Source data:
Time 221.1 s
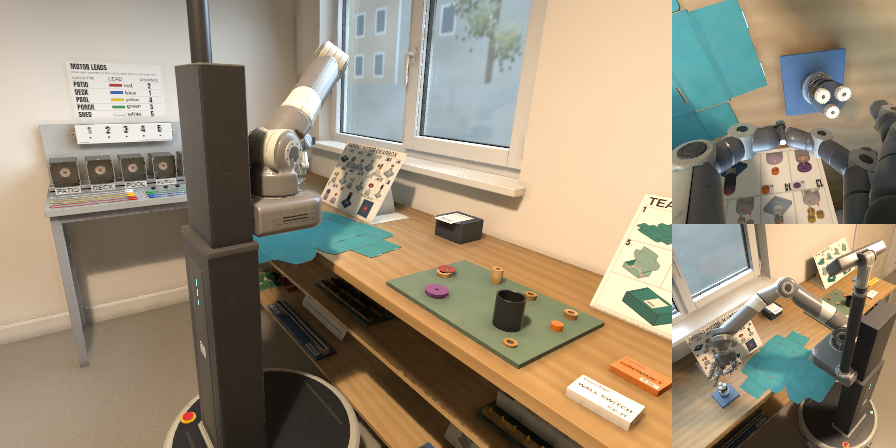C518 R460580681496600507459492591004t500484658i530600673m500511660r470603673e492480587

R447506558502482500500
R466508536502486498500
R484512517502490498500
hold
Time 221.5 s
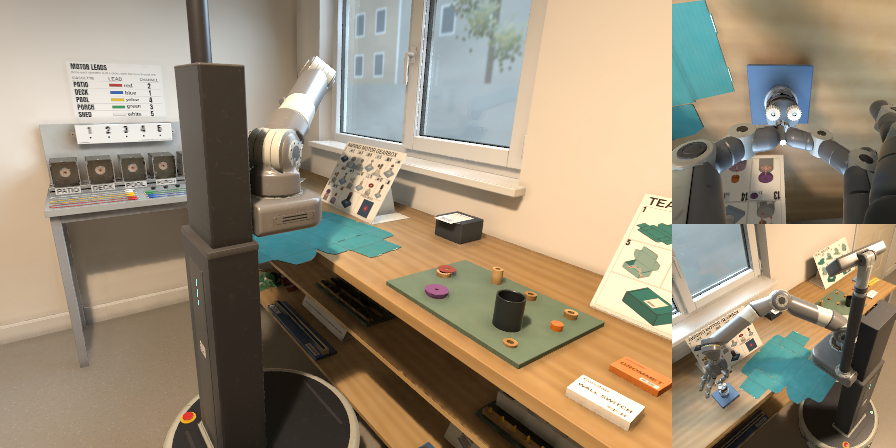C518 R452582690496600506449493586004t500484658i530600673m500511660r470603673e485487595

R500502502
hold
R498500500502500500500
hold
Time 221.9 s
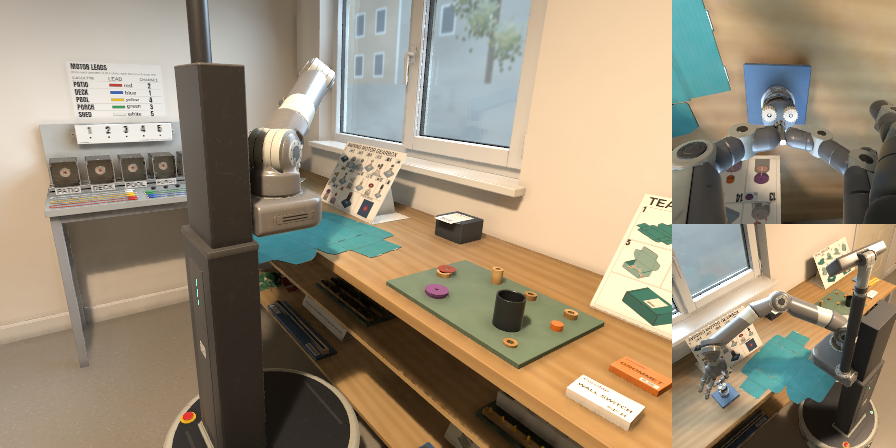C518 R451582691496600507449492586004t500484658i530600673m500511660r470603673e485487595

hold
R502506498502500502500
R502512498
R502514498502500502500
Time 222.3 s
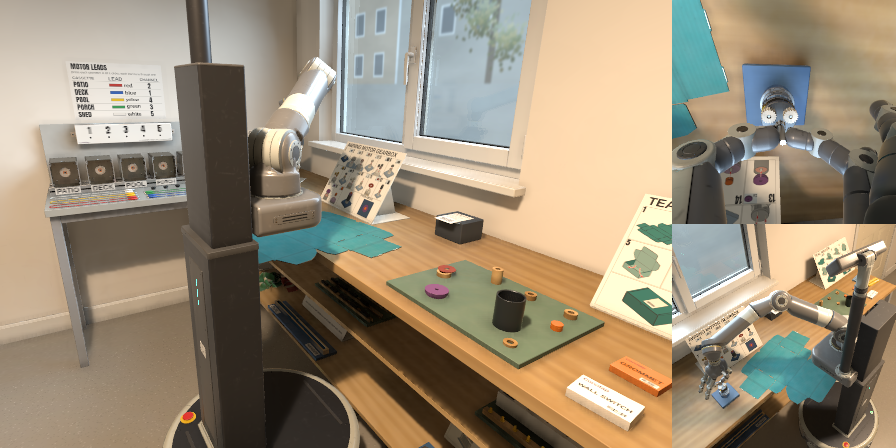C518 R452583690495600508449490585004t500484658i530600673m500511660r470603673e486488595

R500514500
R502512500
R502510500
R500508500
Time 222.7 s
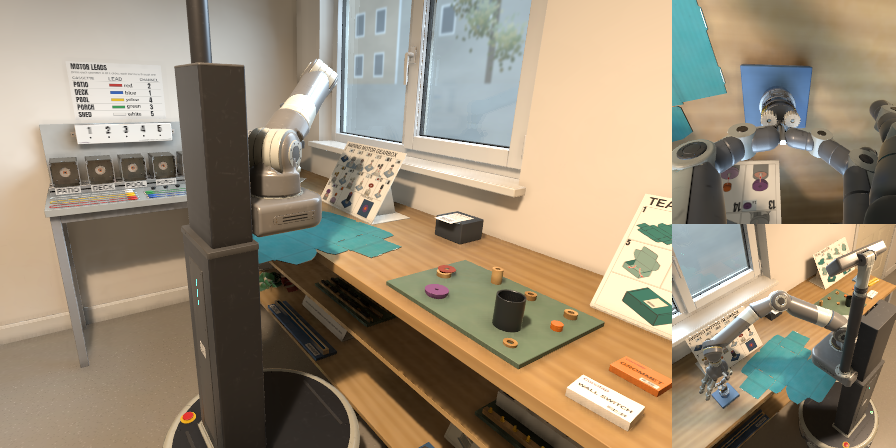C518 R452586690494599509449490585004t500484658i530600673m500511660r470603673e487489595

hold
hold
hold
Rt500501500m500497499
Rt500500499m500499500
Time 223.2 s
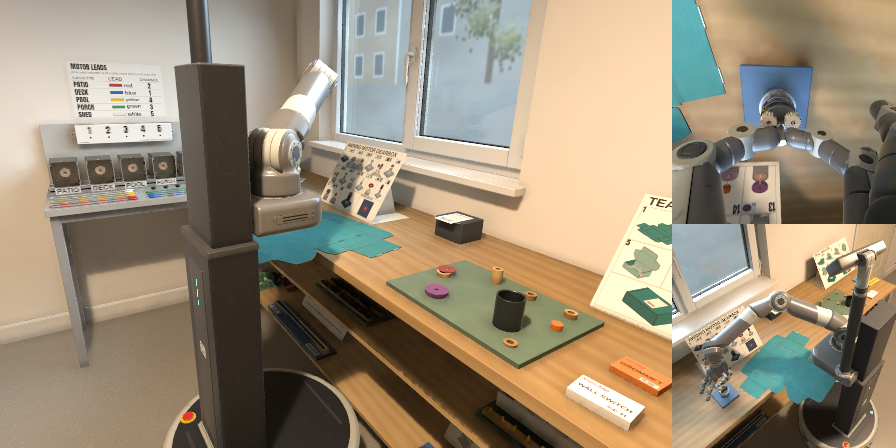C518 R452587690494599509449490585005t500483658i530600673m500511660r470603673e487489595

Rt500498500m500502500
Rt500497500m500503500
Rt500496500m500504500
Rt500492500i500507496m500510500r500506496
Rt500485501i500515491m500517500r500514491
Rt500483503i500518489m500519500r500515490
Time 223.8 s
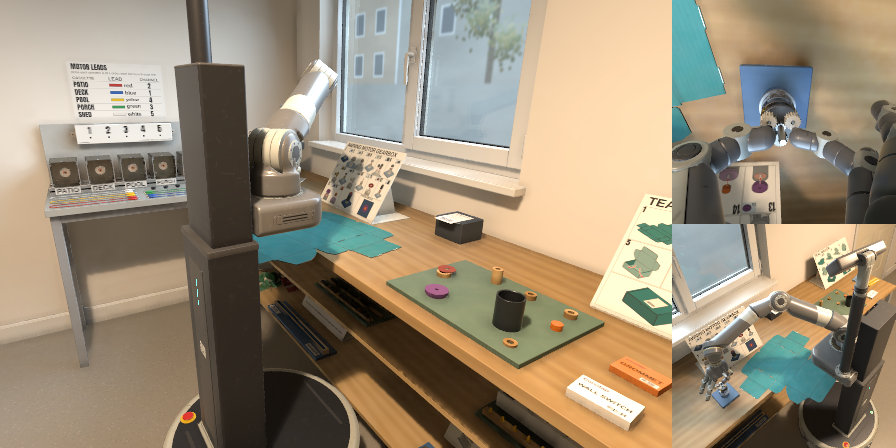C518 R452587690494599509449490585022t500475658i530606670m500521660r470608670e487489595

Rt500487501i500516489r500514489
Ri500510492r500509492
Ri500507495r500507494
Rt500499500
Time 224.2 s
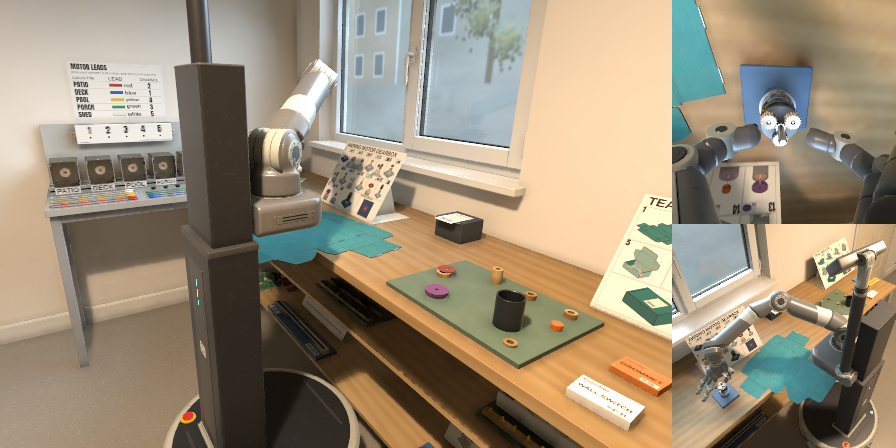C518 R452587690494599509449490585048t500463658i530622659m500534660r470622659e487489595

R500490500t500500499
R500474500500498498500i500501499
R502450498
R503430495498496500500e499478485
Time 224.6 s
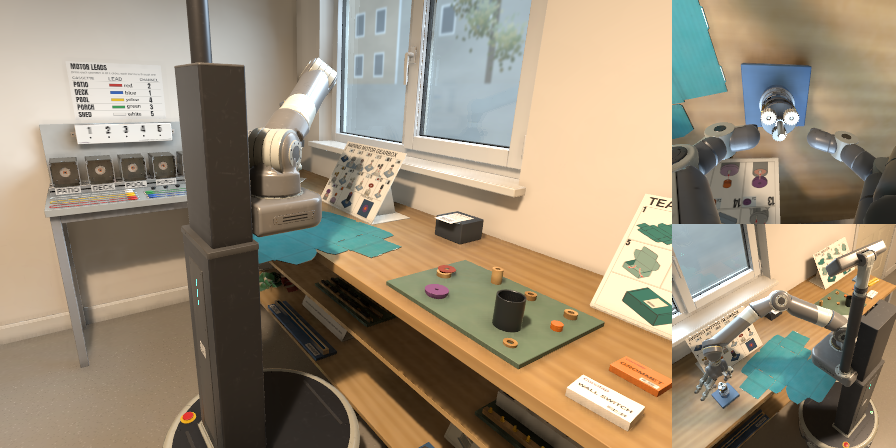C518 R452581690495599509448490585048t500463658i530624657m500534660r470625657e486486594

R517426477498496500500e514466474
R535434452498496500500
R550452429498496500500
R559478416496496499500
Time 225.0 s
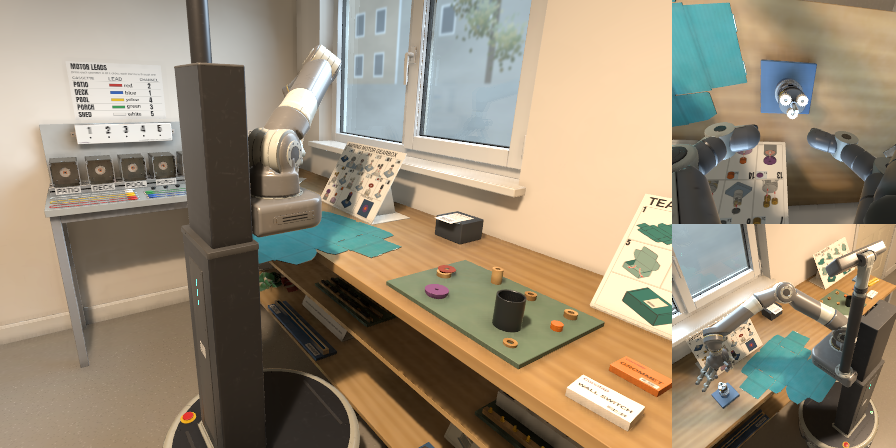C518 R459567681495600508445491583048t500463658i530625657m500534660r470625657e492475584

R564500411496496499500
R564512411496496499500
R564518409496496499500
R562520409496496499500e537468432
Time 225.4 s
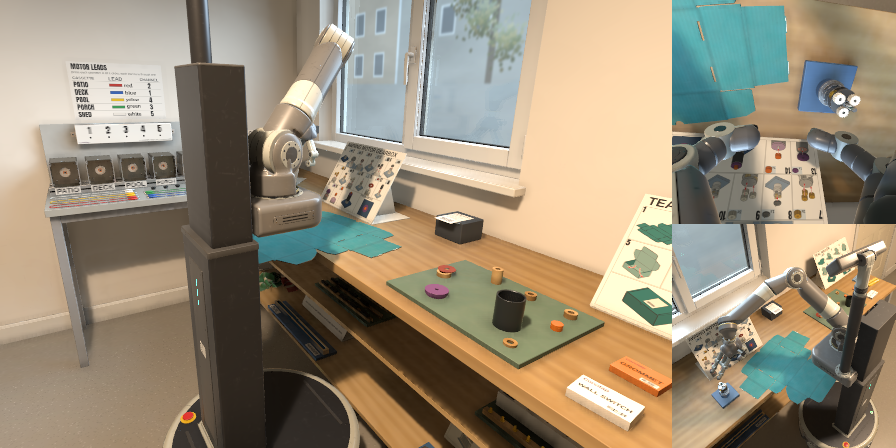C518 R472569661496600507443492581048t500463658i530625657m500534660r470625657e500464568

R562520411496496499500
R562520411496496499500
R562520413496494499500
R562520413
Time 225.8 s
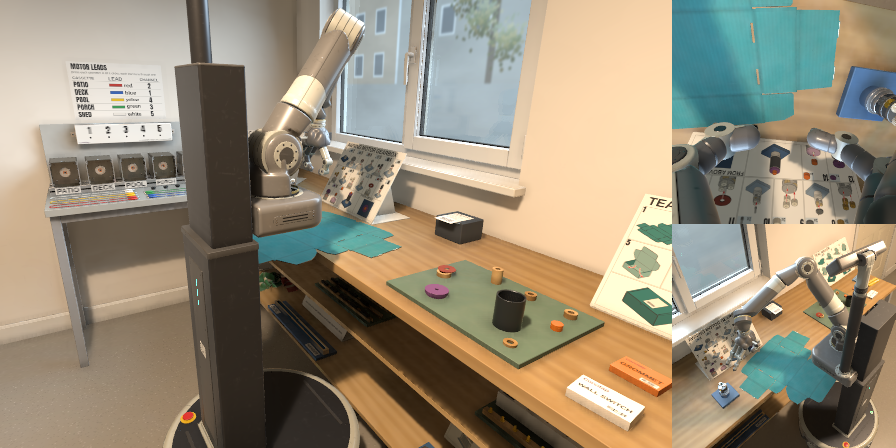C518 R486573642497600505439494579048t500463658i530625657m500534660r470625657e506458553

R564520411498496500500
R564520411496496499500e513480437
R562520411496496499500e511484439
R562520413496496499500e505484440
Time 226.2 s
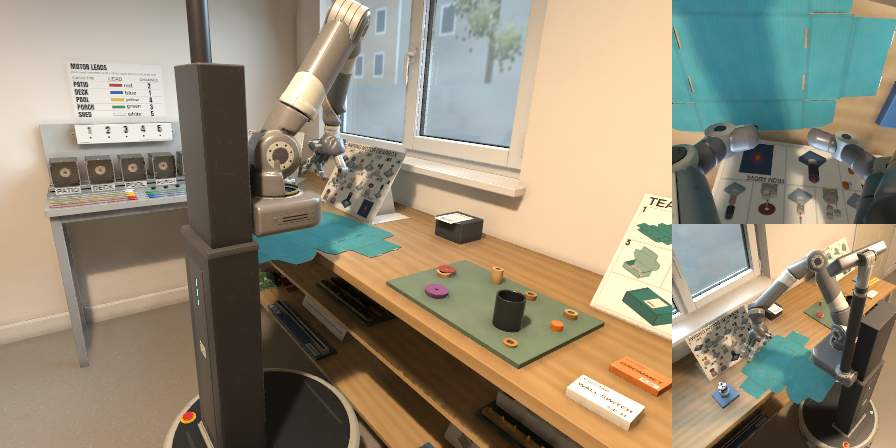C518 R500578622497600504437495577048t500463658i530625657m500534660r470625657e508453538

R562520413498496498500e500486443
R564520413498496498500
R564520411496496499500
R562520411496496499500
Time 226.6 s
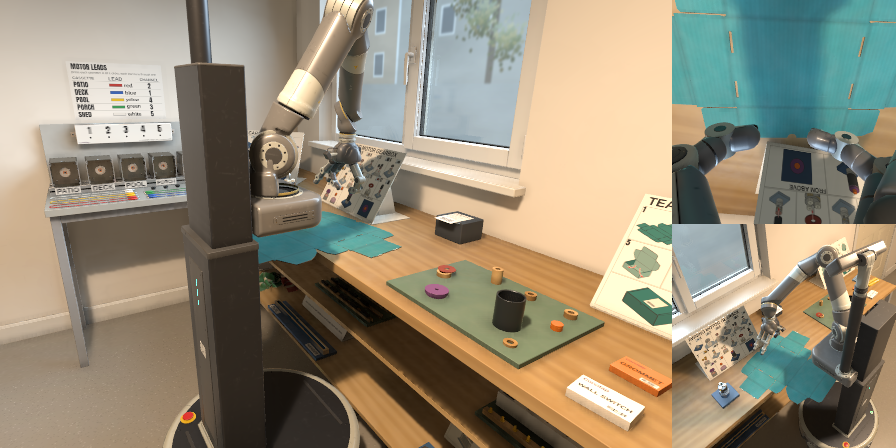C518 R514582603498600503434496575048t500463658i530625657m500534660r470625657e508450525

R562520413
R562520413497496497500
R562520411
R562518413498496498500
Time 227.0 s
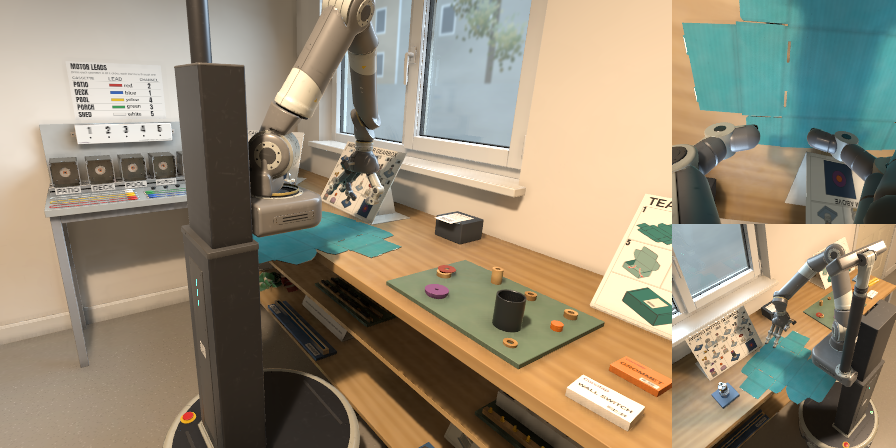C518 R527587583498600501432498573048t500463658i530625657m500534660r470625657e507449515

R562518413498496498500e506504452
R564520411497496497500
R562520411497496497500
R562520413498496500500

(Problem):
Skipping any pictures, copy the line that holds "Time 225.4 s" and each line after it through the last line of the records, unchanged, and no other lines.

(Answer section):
Time 225.4 s
C518 R472569661496600507443492581048t500463658i530625657m500534660r470625657e500464568

R562520411496496499500
R562520411496496499500
R562520413496494499500
R562520413
Time 225.8 s
C518 R486573642497600505439494579048t500463658i530625657m500534660r470625657e506458553

R564520411498496500500
R564520411496496499500e513480437
R562520411496496499500e511484439
R562520413496496499500e505484440
Time 226.2 s
C518 R500578622497600504437495577048t500463658i530625657m500534660r470625657e508453538

R562520413498496498500e500486443
R564520413498496498500
R564520411496496499500
R562520411496496499500
Time 226.6 s
C518 R514582603498600503434496575048t500463658i530625657m500534660r470625657e508450525

R562520413
R562520413497496497500
R562520411
R562518413498496498500
Time 227.0 s
C518 R527587583498600501432498573048t500463658i530625657m500534660r470625657e507449515

R562518413498496498500e506504452
R564520411497496497500
R562520411497496497500
R562520413498496500500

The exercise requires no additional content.